Let $\epsilon > 0$ be a constant. Say an encryption scheme is $\epsilon$-perfectly secret if for every adversary $A$ it holds that $Pr[PrivK^{eav}_{A,\Pi}] \leq 1/2 + \epsilon$.

Consider a variant of the one-time pad where $M = \{0, 1\}^l$ and the key is chosen uniformly from an arbitrary set $K \subseteq \{0, 1\}^l$ with $|K| = (1-\epsilon) \cdot 2^l$. Encryption and decryption are otherwise the same.

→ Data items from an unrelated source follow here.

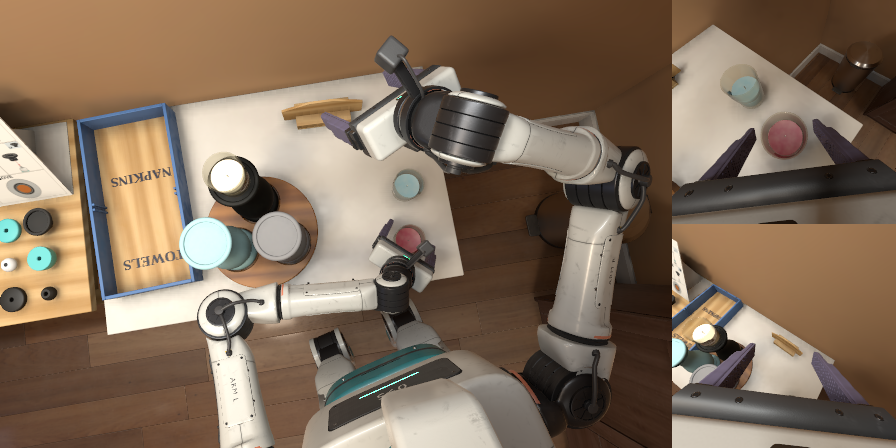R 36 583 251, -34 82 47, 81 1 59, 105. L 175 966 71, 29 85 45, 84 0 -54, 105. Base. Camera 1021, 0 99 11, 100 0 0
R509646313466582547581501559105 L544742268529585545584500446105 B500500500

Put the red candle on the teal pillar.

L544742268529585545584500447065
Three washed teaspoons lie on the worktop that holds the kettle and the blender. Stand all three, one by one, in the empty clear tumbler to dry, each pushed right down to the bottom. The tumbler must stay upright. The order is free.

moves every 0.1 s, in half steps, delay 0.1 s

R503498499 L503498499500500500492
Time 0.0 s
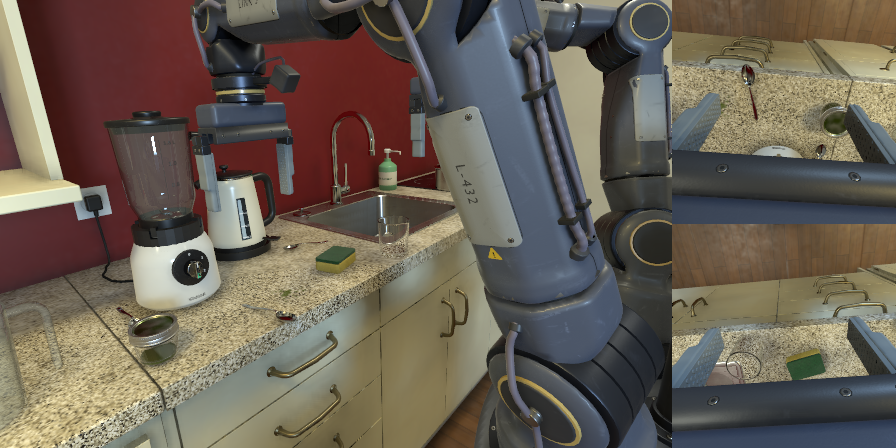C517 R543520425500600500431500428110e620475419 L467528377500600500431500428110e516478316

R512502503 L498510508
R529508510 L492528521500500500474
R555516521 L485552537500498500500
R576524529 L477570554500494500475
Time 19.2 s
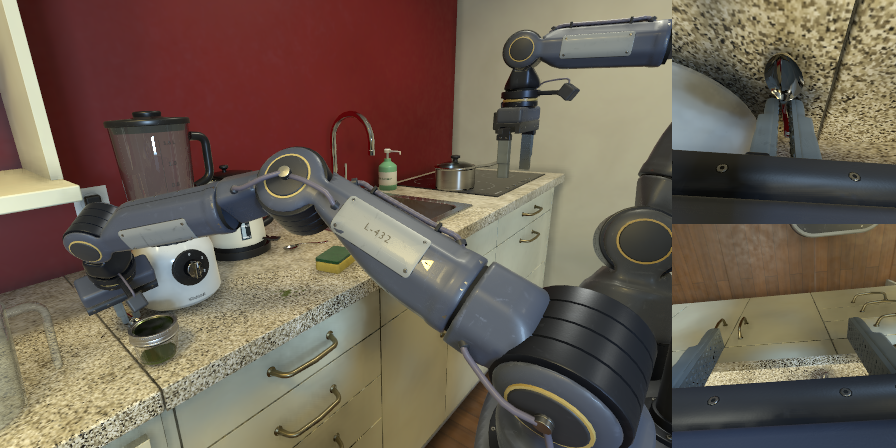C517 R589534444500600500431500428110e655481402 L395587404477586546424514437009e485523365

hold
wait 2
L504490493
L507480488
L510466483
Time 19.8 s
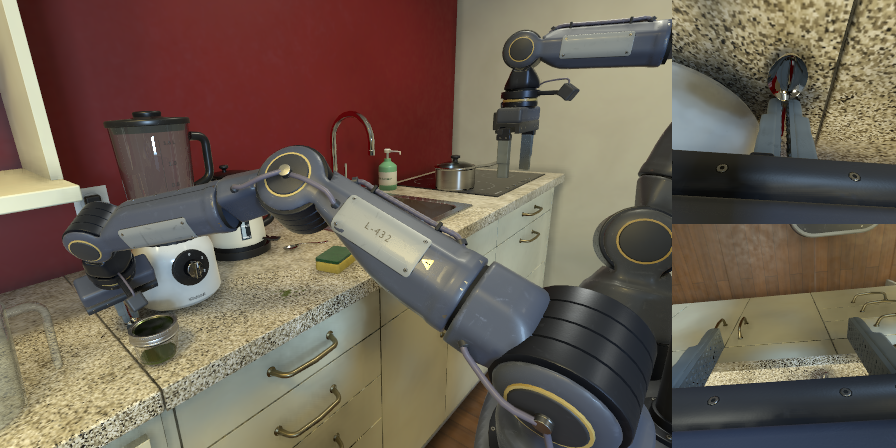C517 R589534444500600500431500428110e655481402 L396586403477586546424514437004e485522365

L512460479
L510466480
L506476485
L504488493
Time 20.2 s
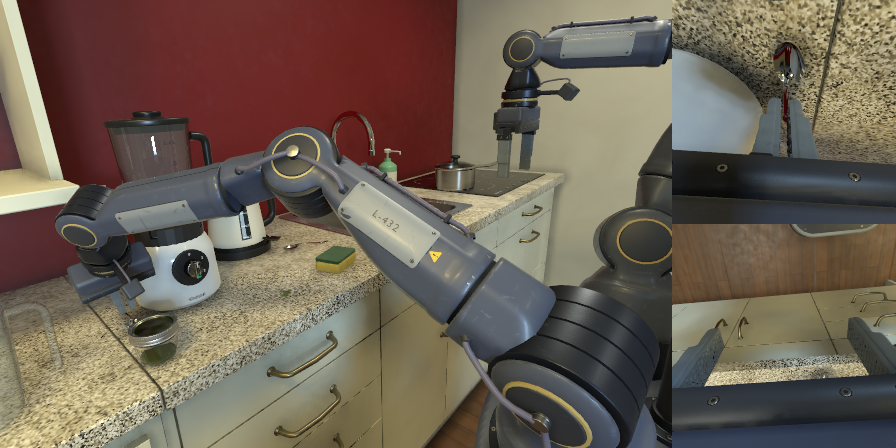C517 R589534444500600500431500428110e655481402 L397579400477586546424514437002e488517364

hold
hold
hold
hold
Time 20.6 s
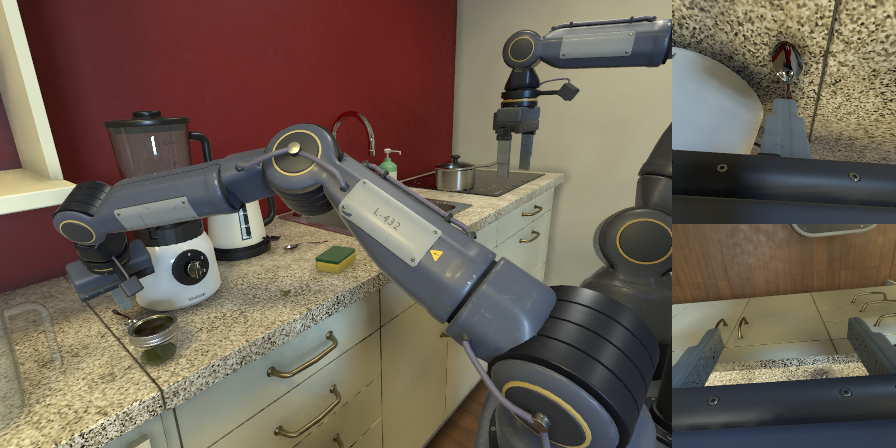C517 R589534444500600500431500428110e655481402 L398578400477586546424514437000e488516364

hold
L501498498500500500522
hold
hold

Prove that this scheme is $\epsilon$-perfectly secret.

I've tried the following:

$Pr[PrivK^{eav}_{A, \Pi} = 1]$ = $1/2 \cdot Pr[PrivK^{eav}_{A,\Pi} | b = 0]$ + $1/2 \cdot Pr[PrivK^{eav}_{A,\Pi} | b = 1]$

Assuming that the adversary is deterministic we can fix $m_0$ and $m_1$ generated by $A$. In addition, let $C_{m}$ be the set of possible ciphertexts derived from any given $m \in M$.

Then

$Pr[PrivK^{eav}_{A,\Pi} | b = 0]$ = $\sum_{c \in C_{m_0}} Pr[Priv^{eav}_{A, \Pi} = 1 | C = c] \cdot Pr[C = c]$

= $1/|K| \cdot \sum_{c \in C_{m_0}} Pr[Priv^{eav}_{A, \Pi} = 1 | C = c]$

For any $c \in C_{m_0}$, let $M(c)$ be the set of messages that can be encrypted to $c$. Therefore

$Pr[Priv^{eav}_{A, \Pi} = 1 | C = c] = 1 \cdot Pr[m_1 \notin M(c)] + 1/2 \cdot Pr[m_1 \in M(c)]$

Because if $m_1$ is not in $M(c)$, $A$ knows for sure that $m_0$ was encrypted. Otherwise, $A$ can only give a random guess.

Now, what is $Pr[m_1 \notin M(c)]$? In the best case, $A$ selects $m_0, m_1$ such that $|C_{m_0} \setminus C_{m_1}| = |C_{m_1} \setminus C_{m_0}| = 2^l - |K|$

As a consequence, $Pr[m_1 \notin M(c)] = Pr[c \in C_{m_0} \setminus C_{m_1}] \leq \frac{2^l - |K|}{|C_{m_0}|} = \frac{\epsilon}{1 - \epsilon}$

Thus, $Pr[Priv^{eav}_{A, \Pi} = 1 | C = c] = 1/2 + 1/2 \cdot Pr[m_1 \notin M(c)] \leq 1/2 + \frac{\epsilon}{2 \cdot (1 - \epsilon)}$

This implies that $Pr[PrivK^{eav}_{A,\Pi} | b = 0] \leq 1/2 + \frac{\epsilon}{2 \cdot (1 - \epsilon)}$.

Since the same holds for $Pr[PrivK^{eav}_{A,\Pi} | b = 1]$, $Pr[PrivK^{eav}_{A,\Pi}] \leq 1/2 + \frac{\epsilon}{2 \cdot (1 - \epsilon)}$

Can someone point me out where my mistake in this reasoning is?

Thanks in advance.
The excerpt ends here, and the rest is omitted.